Sep03
I spoke with a VC at a top-shelf firm the other day. He said (paraphrasing), “Sure, users spend a lot of time on social networks. But they aren’t a significant source of traffic to other sites.” Well, there is further evidence that this past, Google-centric view of the Internet is changing – fast. To wit: the number of links posted by users on Facebook doubled from 9mm to 18mm each day in the five months between April and August 2009, according to this story in the Financial Times.
And the impact of this sharing can be dramatic. According to the article, links from Facebook now represent 19% of all traffic to the Huffington Post and they are the number one driver of traffic to Perez Hilton.
Imagine if your site grew its user base by 19% with links from Facebook. Imagine if Facebook referred more traffic to your site than Google! It’s possible now, and it will be increasingly important as the volume of external links from Facebook continues to explode over the next year. And of course, we’d love to help you do it.
Jul11
The point of SocialFeet is to increase the velocity of sharing. BJ Fogg of Stanford University has an interesting model of behavior change that can inform us how to do that. Here’s how Fogg recommends increasing an important target behavior, like sharing:
if the behavior you want is not happening, work backwards. Is it being triggered? Is the person able to do the behavior? Is the person sufficiently motivated to do the behavior?
Applying this advice to sharing on your site, SocialFeet is unique because of its triggers. It’s not rocket science, but we are the only product that actually prompts users to share right after they have taken a valuable action! Also, we facilitate sharing by making it a simple straight-through process of lightboxes that do not leave the current site. And perhaps most importantly, we simplify the process of sharing by allowing users to automatically share everything they do.
Contrast this approach to a typical “share this” button. Sure, they also give users the ability to share. But how do they trigger the behavior?

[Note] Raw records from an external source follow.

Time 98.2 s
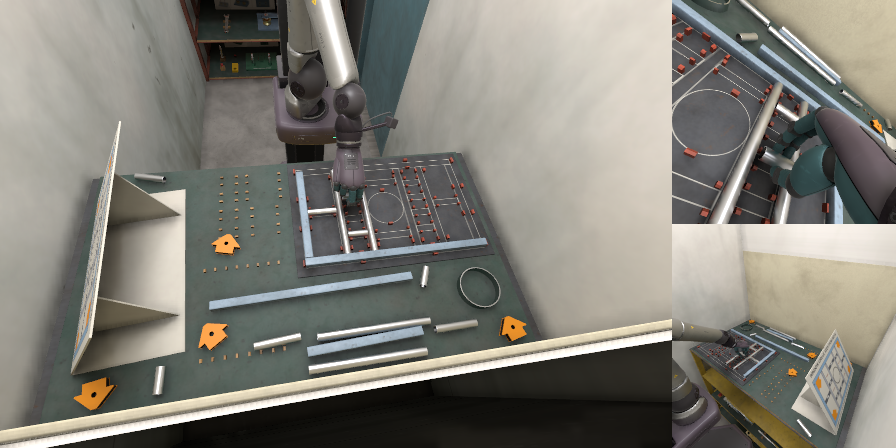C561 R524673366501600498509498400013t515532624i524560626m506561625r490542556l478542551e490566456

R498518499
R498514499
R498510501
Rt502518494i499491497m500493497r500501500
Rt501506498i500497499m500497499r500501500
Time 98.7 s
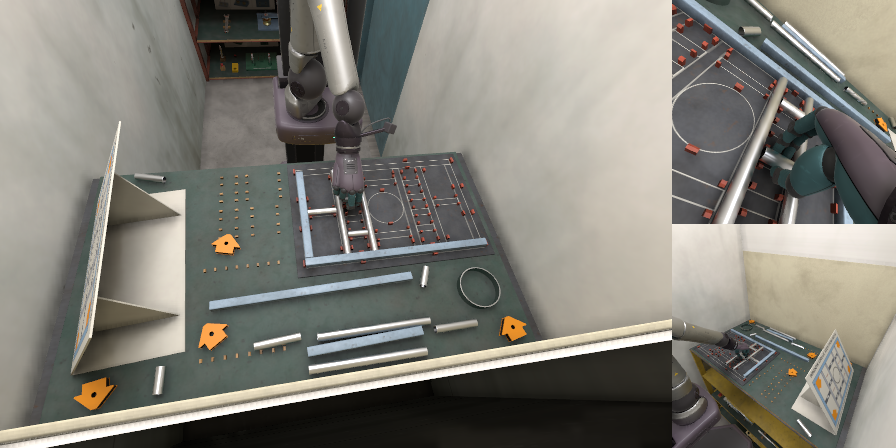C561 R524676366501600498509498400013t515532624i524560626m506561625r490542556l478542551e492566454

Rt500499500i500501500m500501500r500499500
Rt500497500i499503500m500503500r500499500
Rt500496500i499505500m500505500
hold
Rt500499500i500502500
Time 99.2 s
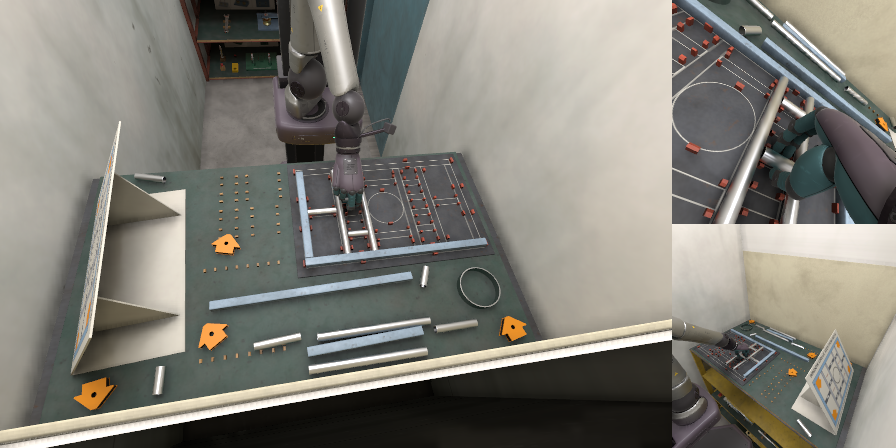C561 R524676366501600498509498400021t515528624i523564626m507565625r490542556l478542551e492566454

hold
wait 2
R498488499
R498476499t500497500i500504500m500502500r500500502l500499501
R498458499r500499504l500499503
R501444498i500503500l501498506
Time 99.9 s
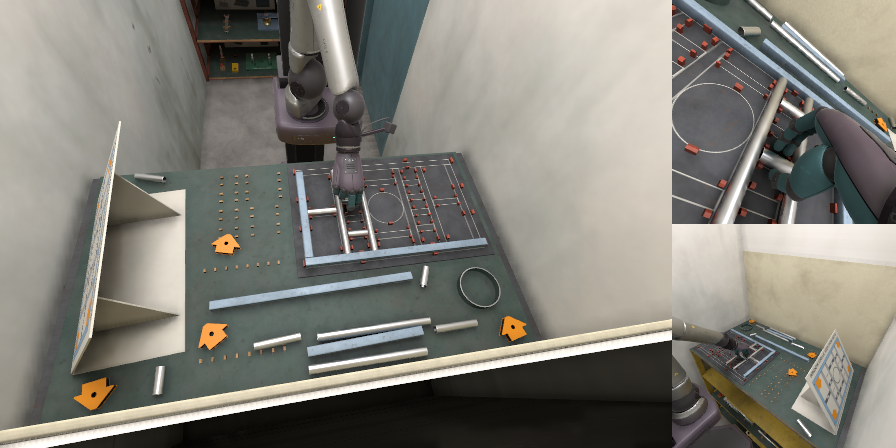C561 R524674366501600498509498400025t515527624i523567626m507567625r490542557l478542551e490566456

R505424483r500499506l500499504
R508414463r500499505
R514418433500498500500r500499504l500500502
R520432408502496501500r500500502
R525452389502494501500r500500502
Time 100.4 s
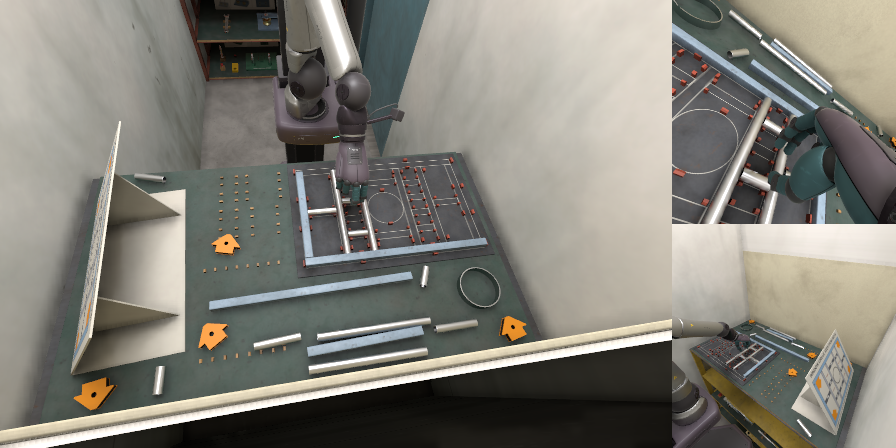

It’s not enough to just hope that your users will click on a share button if you are serious about increasing sharing as a behavior.
So, are you triggering your users to share?
May28
John Borthwick of Betaworks has a thought-provoking piece on the opportunity for sites to tap into activity streams on social networks to drive traffic to their sites. He points to a few interesting data points and quotes to highlight the opportunity:
The impact of Activity Stream Publishing is large and growing.
- Betaworks companies receive “15-20% of daily traffic via social distribution — and the percentage is growing”
- 28 million items are shared on Facebook each day, with 18 million users sharing something daily. (source: Newteevee)
- An increasing number of sites, like PerezHilton.com, get more traffic from Facebook than google
Activity Stream Publishing is critical for mass adoption of interactive content
- An increasing amount of the web isn’t easily searchable–like flash game and toolbar plugins, and so alternative distribution is critical for mass adoption
- “In the last trailing 30 days, twitter has been the #1 referrer of traffic. And the conversion rates are strong.” (Duncan Miller, founder someecards)
Inaction is a serious threat. He boldly claims: “The complete disaggregation of the web in parallel with the slow decline of the destination web.” (read)
You should read the entire article, which has a terrific style that I cannot even attempt to imitate here. And needless to say, SocialFeet is excited to help you capitalize on the disruptive opportunity that activity stream publishing affords.